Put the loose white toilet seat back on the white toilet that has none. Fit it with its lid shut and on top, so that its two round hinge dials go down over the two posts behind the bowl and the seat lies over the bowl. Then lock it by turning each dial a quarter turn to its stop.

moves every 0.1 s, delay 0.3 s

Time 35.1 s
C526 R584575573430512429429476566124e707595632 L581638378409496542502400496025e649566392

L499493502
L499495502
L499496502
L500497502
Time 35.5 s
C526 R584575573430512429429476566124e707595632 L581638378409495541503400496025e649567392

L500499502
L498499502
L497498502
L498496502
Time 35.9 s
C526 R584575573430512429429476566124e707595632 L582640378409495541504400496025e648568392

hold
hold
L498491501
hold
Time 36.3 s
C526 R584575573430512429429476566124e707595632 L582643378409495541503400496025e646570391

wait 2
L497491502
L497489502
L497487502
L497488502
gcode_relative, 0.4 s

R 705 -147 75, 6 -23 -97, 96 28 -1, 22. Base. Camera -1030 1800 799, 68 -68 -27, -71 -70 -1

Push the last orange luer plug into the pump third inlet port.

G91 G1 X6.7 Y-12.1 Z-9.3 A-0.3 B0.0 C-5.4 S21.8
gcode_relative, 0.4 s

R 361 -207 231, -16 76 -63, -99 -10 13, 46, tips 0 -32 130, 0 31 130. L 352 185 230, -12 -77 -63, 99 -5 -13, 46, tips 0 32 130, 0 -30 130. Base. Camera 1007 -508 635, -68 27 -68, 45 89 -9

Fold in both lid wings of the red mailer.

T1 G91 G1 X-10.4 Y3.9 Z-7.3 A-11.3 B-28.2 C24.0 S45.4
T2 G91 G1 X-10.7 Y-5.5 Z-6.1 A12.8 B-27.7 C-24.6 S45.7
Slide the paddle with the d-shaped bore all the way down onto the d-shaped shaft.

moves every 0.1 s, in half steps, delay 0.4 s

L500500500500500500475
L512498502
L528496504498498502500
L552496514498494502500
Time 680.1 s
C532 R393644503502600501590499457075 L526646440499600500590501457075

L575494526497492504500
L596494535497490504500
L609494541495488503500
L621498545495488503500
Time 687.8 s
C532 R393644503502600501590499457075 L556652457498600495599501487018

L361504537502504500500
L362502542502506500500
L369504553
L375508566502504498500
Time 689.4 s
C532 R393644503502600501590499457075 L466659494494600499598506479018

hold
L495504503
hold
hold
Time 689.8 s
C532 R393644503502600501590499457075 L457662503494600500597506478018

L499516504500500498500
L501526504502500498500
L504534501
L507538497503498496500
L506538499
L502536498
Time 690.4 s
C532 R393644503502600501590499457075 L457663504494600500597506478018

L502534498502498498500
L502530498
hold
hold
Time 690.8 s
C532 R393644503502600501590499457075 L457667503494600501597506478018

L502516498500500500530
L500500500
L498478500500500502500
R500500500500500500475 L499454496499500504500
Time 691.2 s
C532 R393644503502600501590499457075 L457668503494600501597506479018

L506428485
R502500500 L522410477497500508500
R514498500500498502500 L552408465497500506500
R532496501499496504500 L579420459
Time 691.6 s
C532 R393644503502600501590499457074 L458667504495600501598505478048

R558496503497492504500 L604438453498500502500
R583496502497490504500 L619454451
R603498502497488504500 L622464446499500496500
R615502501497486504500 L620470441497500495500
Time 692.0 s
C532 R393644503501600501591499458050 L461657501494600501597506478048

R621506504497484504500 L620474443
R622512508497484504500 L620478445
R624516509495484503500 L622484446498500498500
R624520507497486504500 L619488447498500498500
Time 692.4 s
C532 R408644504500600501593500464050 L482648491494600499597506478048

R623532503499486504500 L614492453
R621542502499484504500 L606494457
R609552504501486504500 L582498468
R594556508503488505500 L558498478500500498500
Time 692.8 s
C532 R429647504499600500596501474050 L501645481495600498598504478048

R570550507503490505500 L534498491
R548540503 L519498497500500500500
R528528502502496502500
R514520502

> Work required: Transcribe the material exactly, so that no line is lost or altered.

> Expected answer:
Put the loose white toilet seat back on the white toilet that has none. Fit it with its lid shut and on top, so that its two round hinge dials go down over the two posts behind the bowl and the seat lies over the bowl. Then lock it by turning each dial a quarter turn to its stop.

moves every 0.1 s, delay 0.3 s

Time 35.1 s
C526 R584575573430512429429476566124e707595632 L581638378409496542502400496025e649566392

L499493502
L499495502
L499496502
L500497502
Time 35.5 s
C526 R584575573430512429429476566124e707595632 L581638378409495541503400496025e649567392

L500499502
L498499502
L497498502
L498496502
Time 35.9 s
C526 R584575573430512429429476566124e707595632 L582640378409495541504400496025e648568392

hold
hold
L498491501
hold
Time 36.3 s
C526 R584575573430512429429476566124e707595632 L582643378409495541503400496025e646570391

wait 2
L497491502
L497489502
L497487502
L497488502
gcode_relative, 0.4 s

R 705 -147 75, 6 -23 -97, 96 28 -1, 22. Base. Camera -1030 1800 799, 68 -68 -27, -71 -70 -1

Push the last orange luer plug into the pump third inlet port.

G91 G1 X6.7 Y-12.1 Z-9.3 A-0.3 B0.0 C-5.4 S21.8
gcode_relative, 0.4 s

R 361 -207 231, -16 76 -63, -99 -10 13, 46, tips 0 -32 130, 0 31 130. L 352 185 230, -12 -77 -63, 99 -5 -13, 46, tips 0 32 130, 0 -30 130. Base. Camera 1007 -508 635, -68 27 -68, 45 89 -9

Fold in both lid wings of the red mailer.

T1 G91 G1 X-10.4 Y3.9 Z-7.3 A-11.3 B-28.2 C24.0 S45.4
T2 G91 G1 X-10.7 Y-5.5 Z-6.1 A12.8 B-27.7 C-24.6 S45.7
Slide the paddle with the d-shaped bore all the way down onto the d-shaped shaft.

moves every 0.1 s, in half steps, delay 0.4 s

L500500500500500500475
L512498502
L528496504498498502500
L552496514498494502500
Time 680.1 s
C532 R393644503502600501590499457075 L526646440499600500590501457075

L575494526497492504500
L596494535497490504500
L609494541495488503500
L621498545495488503500
Time 687.8 s
C532 R393644503502600501590499457075 L556652457498600495599501487018

L361504537502504500500
L362502542502506500500
L369504553
L375508566502504498500
Time 689.4 s
C532 R393644503502600501590499457075 L466659494494600499598506479018

hold
L495504503
hold
hold
Time 689.8 s
C532 R393644503502600501590499457075 L457662503494600500597506478018

L499516504500500498500
L501526504502500498500
L504534501
L507538497503498496500
L506538499
L502536498
Time 690.4 s
C532 R393644503502600501590499457075 L457663504494600500597506478018

L502534498502498498500
L502530498
hold
hold
Time 690.8 s
C532 R393644503502600501590499457075 L457667503494600501597506478018

L502516498500500500530
L500500500
L498478500500500502500
R500500500500500500475 L499454496499500504500
Time 691.2 s
C532 R393644503502600501590499457075 L457668503494600501597506479018

L506428485
R502500500 L522410477497500508500
R514498500500498502500 L552408465497500506500
R532496501499496504500 L579420459
Time 691.6 s
C532 R393644503502600501590499457074 L458667504495600501598505478048

R558496503497492504500 L604438453498500502500
R583496502497490504500 L619454451
R603498502497488504500 L622464446499500496500
R615502501497486504500 L620470441497500495500
Time 692.0 s
C532 R393644503501600501591499458050 L461657501494600501597506478048

R621506504497484504500 L620474443
R622512508497484504500 L620478445
R624516509495484503500 L622484446498500498500
R624520507497486504500 L619488447498500498500
Time 692.4 s
C532 R408644504500600501593500464050 L482648491494600499597506478048

R623532503499486504500 L614492453
R621542502499484504500 L606494457
R609552504501486504500 L582498468
R594556508503488505500 L558498478500500498500
Time 692.8 s
C532 R429647504499600500596501474050 L501645481495600498598504478048

R570550507503490505500 L534498491
R548540503 L519498497500500500500
R528528502502496502500
R514520502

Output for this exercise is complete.